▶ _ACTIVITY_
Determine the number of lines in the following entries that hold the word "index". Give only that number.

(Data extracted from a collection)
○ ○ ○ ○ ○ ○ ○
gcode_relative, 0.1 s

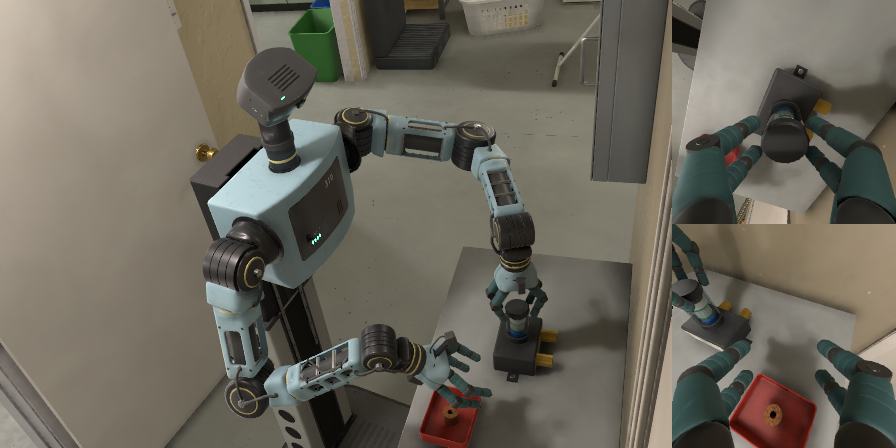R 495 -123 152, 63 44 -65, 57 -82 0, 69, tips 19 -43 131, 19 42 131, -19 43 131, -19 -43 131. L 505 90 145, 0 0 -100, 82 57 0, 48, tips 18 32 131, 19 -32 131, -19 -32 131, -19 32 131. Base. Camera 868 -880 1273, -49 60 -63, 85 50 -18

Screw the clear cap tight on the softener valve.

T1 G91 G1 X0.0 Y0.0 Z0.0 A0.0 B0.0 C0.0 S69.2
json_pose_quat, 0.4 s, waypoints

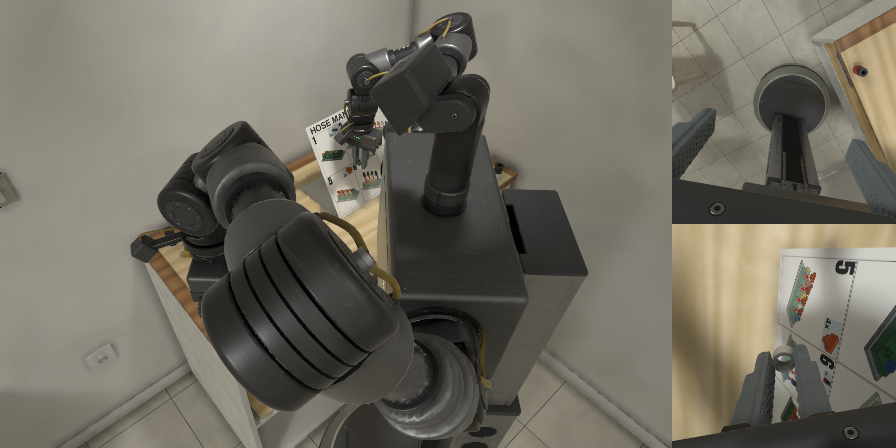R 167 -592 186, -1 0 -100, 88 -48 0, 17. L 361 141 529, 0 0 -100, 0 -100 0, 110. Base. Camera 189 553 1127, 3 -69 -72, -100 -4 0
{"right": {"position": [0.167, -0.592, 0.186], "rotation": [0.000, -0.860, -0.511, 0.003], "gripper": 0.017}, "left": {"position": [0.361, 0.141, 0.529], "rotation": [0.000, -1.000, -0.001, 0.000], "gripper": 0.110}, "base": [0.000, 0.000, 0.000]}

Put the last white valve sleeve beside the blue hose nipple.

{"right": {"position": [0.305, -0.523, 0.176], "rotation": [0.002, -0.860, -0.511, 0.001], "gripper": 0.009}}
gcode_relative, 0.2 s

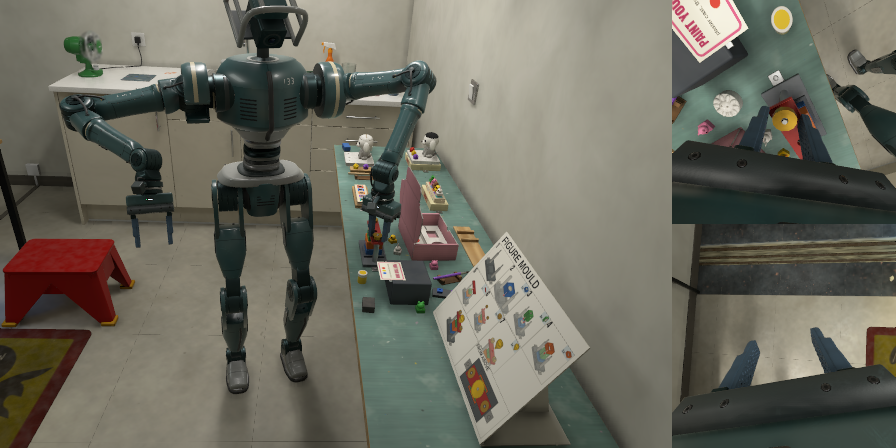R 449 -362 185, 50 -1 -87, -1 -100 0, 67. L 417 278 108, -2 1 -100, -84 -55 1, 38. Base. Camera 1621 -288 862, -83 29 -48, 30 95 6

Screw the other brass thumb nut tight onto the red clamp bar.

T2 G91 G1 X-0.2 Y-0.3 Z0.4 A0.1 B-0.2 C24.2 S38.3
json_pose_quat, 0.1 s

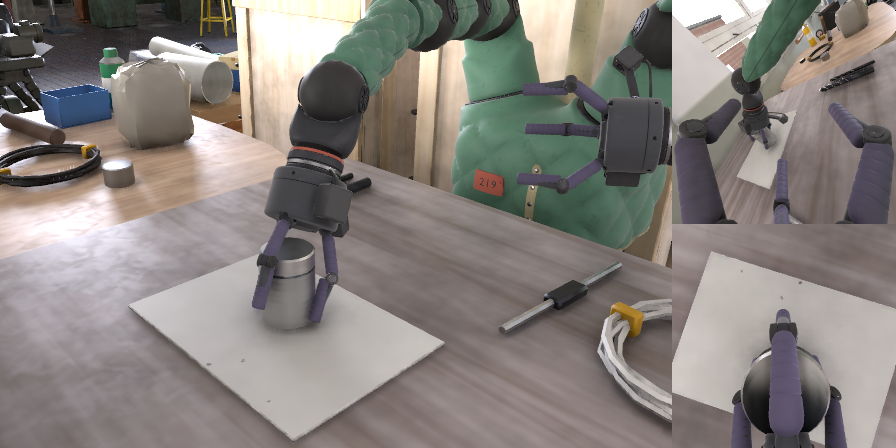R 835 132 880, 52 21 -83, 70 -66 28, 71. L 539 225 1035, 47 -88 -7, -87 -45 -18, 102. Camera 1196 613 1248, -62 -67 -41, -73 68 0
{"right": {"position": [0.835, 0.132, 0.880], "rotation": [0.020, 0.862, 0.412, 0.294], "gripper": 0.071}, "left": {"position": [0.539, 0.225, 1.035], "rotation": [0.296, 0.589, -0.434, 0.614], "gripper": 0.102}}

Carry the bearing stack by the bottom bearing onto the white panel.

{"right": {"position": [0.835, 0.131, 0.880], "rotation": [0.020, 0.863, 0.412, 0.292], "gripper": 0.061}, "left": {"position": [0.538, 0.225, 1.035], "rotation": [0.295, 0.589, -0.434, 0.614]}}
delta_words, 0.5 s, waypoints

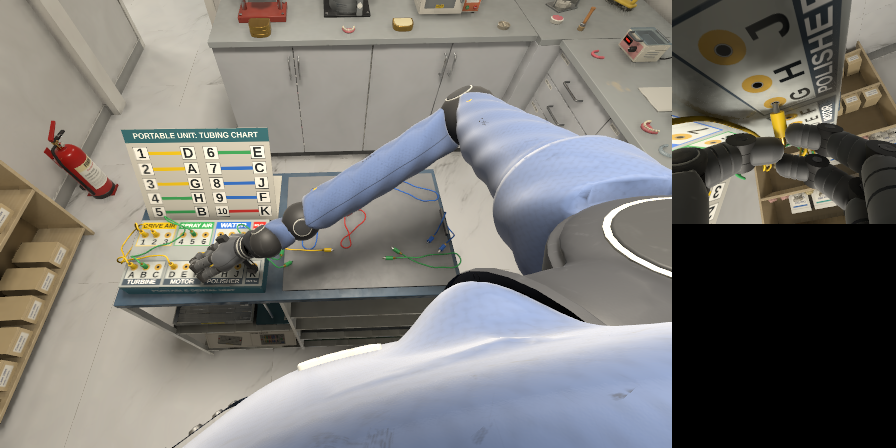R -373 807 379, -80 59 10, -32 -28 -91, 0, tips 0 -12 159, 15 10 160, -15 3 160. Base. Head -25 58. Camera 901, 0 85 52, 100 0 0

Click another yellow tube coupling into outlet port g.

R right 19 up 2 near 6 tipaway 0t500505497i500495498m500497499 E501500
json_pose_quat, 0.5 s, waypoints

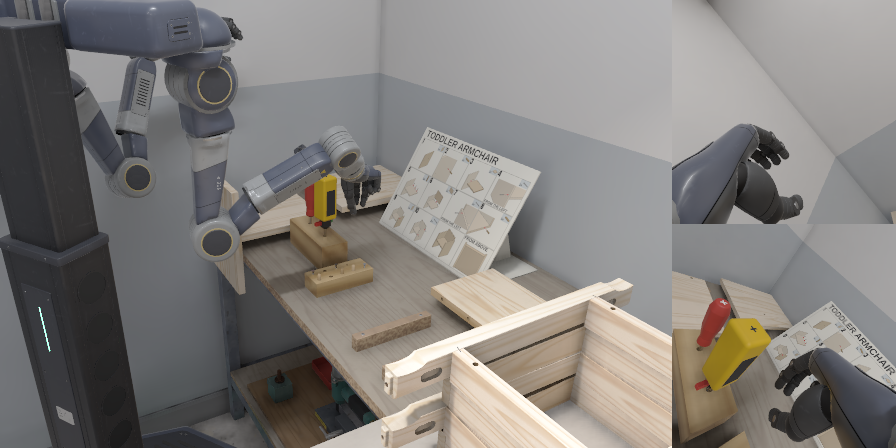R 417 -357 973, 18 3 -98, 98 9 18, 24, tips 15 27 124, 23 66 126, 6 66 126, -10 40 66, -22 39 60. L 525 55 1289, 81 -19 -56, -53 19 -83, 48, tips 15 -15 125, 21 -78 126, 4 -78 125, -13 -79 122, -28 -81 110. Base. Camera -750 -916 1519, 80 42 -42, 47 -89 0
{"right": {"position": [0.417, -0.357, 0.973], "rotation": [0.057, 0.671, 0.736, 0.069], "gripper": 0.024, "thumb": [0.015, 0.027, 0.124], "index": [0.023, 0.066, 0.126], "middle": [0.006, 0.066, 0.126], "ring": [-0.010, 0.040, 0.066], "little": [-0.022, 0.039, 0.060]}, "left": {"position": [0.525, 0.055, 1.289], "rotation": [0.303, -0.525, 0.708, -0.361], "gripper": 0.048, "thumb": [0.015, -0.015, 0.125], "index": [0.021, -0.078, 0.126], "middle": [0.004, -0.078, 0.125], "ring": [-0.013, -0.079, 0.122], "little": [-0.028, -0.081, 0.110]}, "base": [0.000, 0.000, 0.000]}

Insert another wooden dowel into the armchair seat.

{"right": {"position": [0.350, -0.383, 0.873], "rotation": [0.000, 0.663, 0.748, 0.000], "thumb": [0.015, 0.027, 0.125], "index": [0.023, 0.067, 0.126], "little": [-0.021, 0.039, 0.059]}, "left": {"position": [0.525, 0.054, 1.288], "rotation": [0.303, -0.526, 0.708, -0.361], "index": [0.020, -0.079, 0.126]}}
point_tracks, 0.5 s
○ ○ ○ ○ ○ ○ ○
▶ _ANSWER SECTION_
2